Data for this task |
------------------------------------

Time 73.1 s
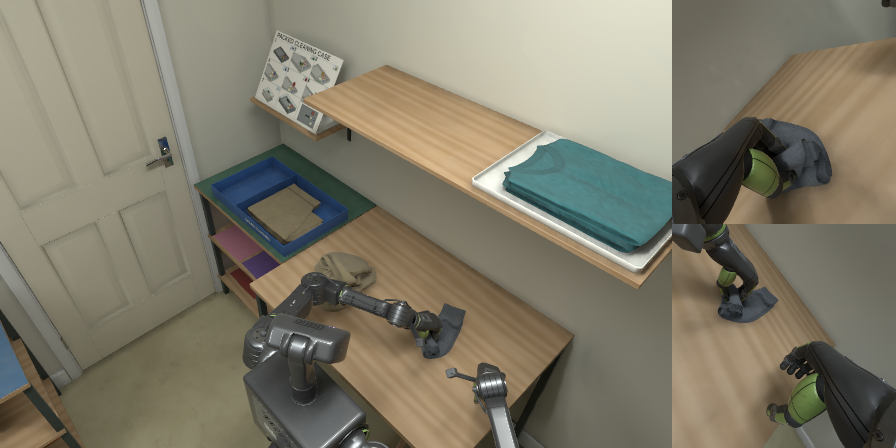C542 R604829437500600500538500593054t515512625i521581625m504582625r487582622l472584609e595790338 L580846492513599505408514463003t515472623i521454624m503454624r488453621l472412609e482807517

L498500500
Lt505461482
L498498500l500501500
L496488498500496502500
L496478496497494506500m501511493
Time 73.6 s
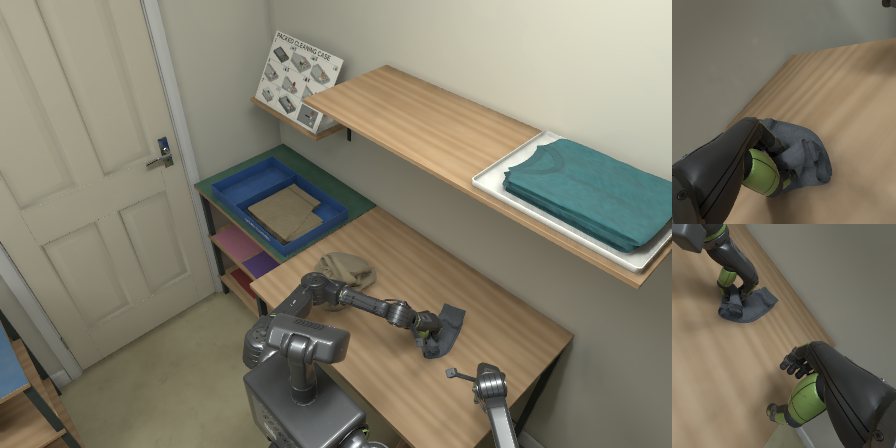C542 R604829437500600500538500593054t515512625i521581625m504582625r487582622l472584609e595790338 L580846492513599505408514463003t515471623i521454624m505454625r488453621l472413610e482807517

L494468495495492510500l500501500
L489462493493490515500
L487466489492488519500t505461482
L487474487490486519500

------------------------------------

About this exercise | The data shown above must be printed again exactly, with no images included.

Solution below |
Time 73.1 s
C542 R604829437500600500538500593054t515512625i521581625m504582625r487582622l472584609e595790338 L580846492513599505408514463003t515472623i521454624m503454624r488453621l472412609e482807517

L498500500
Lt505461482
L498498500l500501500
L496488498500496502500
L496478496497494506500m501511493
Time 73.6 s
C542 R604829437500600500538500593054t515512625i521581625m504582625r487582622l472584609e595790338 L580846492513599505408514463003t515471623i521454624m505454625r488453621l472413610e482807517

L494468495495492510500l500501500
L489462493493490515500
L487466489492488519500t505461482
L487474487490486519500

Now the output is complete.